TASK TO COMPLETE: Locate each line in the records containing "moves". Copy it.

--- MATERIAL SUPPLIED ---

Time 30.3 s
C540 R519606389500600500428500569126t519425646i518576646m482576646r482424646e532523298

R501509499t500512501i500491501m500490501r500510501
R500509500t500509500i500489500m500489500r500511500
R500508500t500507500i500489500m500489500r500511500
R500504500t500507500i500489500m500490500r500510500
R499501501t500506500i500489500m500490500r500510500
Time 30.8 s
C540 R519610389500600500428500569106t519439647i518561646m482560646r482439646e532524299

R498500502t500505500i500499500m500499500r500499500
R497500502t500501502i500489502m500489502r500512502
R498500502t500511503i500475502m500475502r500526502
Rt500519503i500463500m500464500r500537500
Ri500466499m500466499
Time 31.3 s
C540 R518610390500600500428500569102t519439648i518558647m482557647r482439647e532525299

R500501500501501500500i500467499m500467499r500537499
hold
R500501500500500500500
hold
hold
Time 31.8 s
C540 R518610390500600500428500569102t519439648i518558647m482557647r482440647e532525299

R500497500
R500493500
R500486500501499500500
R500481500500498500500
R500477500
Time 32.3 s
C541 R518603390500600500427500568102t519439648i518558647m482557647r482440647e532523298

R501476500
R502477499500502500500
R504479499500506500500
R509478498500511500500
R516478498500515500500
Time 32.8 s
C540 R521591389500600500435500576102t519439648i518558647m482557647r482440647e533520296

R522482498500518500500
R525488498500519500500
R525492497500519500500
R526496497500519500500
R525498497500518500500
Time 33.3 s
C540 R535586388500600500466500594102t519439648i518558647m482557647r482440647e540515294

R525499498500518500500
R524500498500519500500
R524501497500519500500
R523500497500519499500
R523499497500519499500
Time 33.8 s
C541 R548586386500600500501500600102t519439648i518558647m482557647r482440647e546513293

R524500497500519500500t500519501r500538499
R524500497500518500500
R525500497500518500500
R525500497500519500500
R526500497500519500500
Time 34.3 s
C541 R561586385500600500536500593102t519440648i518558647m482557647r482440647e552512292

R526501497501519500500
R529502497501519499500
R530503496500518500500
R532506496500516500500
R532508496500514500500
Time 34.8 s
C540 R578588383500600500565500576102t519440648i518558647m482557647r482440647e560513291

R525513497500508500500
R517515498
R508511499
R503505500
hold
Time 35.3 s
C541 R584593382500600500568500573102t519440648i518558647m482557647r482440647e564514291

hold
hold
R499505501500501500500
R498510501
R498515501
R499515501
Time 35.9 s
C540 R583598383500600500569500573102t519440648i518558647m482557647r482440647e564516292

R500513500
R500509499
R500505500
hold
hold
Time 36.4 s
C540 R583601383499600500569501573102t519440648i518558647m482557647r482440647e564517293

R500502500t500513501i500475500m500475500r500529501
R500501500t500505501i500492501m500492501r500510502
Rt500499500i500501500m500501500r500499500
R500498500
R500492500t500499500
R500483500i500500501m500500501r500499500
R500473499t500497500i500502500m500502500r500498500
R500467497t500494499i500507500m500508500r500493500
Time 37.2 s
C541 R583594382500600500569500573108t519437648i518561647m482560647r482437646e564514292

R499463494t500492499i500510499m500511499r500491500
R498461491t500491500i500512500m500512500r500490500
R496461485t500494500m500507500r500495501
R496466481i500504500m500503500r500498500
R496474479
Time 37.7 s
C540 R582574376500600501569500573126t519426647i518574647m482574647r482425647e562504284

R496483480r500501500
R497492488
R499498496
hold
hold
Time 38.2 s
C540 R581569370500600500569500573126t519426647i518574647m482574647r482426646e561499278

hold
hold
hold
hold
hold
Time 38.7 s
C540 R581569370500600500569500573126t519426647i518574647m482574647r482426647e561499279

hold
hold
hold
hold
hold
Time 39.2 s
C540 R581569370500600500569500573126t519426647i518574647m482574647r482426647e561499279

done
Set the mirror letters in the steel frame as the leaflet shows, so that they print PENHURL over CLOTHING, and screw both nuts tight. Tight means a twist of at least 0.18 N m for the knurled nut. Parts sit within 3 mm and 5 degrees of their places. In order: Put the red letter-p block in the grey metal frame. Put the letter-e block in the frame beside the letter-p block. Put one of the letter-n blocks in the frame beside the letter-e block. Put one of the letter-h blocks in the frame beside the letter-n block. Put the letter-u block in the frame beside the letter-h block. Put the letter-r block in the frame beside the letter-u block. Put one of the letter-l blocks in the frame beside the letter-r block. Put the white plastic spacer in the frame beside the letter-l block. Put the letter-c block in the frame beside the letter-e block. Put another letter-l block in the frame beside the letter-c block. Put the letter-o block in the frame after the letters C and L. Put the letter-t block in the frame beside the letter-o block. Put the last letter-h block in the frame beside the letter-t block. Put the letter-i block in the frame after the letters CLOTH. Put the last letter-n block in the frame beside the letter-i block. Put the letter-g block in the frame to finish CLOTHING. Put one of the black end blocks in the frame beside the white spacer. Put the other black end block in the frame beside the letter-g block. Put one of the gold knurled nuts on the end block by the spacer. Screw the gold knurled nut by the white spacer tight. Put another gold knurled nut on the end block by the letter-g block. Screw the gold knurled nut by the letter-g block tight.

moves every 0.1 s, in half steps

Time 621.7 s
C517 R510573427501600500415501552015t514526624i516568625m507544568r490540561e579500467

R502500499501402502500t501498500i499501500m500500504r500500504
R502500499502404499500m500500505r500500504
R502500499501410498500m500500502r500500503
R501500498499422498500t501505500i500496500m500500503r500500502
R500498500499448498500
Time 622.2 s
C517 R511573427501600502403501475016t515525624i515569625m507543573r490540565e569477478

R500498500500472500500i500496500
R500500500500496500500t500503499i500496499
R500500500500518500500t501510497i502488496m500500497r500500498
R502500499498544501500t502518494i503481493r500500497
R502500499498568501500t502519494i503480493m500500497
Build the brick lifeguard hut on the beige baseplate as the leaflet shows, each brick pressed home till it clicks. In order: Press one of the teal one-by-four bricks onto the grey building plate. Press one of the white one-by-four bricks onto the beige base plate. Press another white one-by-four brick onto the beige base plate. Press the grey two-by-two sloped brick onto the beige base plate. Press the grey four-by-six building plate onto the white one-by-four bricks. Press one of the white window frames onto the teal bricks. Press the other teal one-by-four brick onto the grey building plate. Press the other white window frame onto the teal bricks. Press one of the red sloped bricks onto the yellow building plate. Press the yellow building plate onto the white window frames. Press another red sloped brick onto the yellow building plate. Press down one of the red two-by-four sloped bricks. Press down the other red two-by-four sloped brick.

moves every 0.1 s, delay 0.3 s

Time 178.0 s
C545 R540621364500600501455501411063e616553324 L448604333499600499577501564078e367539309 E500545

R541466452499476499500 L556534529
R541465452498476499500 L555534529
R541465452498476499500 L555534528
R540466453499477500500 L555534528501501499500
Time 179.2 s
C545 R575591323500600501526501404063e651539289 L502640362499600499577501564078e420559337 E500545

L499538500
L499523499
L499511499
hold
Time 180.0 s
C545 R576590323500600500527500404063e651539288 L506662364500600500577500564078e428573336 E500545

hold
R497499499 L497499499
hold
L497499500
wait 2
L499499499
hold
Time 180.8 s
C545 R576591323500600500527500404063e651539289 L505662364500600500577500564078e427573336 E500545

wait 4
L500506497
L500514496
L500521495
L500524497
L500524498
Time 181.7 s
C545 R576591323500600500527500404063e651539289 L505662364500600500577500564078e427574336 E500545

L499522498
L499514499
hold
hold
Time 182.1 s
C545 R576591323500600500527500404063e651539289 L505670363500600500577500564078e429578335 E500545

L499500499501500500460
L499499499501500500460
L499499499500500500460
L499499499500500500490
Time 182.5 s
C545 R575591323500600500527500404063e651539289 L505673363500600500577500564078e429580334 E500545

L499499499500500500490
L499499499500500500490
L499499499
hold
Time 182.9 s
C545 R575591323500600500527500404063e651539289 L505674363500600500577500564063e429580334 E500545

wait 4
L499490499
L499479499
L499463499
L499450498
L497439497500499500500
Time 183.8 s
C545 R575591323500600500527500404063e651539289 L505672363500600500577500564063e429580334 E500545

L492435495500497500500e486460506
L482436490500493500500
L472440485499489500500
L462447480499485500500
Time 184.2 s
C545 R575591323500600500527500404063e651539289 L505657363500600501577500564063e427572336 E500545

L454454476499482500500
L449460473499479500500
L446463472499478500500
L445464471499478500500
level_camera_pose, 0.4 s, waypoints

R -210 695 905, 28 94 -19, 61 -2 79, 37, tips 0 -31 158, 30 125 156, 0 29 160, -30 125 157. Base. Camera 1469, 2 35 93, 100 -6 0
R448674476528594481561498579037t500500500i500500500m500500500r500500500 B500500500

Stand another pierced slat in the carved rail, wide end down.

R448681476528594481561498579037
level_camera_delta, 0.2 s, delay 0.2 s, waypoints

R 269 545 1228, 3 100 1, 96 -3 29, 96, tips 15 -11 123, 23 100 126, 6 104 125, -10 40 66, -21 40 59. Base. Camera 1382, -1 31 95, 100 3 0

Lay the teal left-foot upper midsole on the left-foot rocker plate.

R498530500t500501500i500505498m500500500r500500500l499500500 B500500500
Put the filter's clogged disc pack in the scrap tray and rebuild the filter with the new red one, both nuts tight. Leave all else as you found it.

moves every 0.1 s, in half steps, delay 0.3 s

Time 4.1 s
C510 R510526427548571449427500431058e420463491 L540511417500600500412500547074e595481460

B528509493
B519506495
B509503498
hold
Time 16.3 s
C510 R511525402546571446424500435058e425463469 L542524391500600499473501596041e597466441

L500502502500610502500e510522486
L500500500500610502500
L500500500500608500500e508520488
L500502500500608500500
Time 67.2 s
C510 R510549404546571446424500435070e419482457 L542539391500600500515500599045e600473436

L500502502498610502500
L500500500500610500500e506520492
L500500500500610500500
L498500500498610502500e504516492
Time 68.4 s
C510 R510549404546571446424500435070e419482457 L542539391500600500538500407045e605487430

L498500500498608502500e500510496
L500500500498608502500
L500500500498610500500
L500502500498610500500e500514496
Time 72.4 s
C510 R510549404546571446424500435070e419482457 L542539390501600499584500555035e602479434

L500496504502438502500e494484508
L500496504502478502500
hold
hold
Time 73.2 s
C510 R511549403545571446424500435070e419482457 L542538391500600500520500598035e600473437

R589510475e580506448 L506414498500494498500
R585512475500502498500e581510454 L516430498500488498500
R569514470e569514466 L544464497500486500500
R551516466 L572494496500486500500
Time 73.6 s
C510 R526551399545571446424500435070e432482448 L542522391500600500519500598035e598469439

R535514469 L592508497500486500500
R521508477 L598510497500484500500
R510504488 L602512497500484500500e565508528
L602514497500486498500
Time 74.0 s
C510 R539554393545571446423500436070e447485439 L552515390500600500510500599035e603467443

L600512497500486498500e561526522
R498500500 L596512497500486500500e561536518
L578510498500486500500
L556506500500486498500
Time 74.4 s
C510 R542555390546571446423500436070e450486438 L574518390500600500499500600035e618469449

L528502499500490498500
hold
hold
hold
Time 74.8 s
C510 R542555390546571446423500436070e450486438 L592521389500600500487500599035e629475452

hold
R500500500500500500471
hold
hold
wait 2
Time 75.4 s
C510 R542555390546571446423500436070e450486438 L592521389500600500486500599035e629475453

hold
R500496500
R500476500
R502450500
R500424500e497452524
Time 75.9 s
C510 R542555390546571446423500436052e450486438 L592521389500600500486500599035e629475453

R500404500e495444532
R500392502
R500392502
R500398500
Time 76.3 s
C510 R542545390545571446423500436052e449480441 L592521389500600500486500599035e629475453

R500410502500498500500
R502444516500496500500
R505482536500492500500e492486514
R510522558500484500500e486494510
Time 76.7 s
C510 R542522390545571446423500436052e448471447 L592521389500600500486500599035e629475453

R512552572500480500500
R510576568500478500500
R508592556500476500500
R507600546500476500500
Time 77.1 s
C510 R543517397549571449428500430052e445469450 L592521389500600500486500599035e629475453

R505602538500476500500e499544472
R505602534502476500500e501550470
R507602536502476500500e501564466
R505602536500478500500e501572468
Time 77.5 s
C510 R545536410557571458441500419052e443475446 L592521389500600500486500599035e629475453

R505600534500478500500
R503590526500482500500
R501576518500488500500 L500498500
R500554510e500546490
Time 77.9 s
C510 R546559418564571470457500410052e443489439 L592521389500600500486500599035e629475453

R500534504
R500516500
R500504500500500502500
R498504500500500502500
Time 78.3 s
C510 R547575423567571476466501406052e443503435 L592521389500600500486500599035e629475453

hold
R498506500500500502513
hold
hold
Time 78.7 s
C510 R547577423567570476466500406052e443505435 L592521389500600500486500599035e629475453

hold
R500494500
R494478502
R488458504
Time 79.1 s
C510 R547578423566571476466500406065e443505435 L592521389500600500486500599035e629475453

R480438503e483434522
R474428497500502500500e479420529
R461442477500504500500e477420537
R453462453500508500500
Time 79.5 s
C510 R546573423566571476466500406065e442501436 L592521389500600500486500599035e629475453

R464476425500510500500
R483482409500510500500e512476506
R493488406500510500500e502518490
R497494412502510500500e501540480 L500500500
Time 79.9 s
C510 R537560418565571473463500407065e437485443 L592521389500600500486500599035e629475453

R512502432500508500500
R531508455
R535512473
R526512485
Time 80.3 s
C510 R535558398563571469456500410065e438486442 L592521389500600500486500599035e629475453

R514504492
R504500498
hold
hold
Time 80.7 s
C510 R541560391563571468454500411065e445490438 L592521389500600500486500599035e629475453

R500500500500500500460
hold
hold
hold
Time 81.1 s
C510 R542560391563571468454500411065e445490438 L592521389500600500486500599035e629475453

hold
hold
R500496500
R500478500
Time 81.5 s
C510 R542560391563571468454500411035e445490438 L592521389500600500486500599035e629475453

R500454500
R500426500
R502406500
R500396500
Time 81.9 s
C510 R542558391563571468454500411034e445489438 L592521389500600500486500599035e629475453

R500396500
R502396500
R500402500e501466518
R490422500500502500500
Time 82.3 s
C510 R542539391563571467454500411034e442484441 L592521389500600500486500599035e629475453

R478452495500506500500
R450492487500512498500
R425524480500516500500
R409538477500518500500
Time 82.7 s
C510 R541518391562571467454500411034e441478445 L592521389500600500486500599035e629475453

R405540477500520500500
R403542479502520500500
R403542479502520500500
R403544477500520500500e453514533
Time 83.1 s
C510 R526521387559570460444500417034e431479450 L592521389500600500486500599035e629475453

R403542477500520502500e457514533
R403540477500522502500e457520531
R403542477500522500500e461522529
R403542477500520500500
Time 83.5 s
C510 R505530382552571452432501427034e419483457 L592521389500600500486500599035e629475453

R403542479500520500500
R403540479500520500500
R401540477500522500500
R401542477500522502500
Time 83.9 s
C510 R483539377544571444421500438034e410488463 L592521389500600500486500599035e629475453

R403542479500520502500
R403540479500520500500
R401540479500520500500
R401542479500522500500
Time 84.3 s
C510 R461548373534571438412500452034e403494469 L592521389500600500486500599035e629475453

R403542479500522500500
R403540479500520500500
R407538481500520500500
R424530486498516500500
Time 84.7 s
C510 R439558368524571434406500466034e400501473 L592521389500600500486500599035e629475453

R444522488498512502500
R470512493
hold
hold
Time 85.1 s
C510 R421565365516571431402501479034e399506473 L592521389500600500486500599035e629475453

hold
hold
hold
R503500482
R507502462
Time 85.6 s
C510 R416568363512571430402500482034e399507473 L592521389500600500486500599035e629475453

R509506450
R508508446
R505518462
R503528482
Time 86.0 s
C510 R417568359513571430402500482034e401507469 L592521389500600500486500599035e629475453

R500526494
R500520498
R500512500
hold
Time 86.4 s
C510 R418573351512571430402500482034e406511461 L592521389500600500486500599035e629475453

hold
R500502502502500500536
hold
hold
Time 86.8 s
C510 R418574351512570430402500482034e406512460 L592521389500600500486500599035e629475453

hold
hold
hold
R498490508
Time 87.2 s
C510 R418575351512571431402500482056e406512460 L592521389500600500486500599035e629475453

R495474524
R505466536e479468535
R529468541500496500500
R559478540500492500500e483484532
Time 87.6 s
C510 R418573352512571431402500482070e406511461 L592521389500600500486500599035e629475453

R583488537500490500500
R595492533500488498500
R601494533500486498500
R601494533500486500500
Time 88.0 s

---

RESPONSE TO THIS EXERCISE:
moves every 0.1 s, in half steps
moves every 0.1 s, delay 0.3 s
moves every 0.1 s, in half steps, delay 0.3 s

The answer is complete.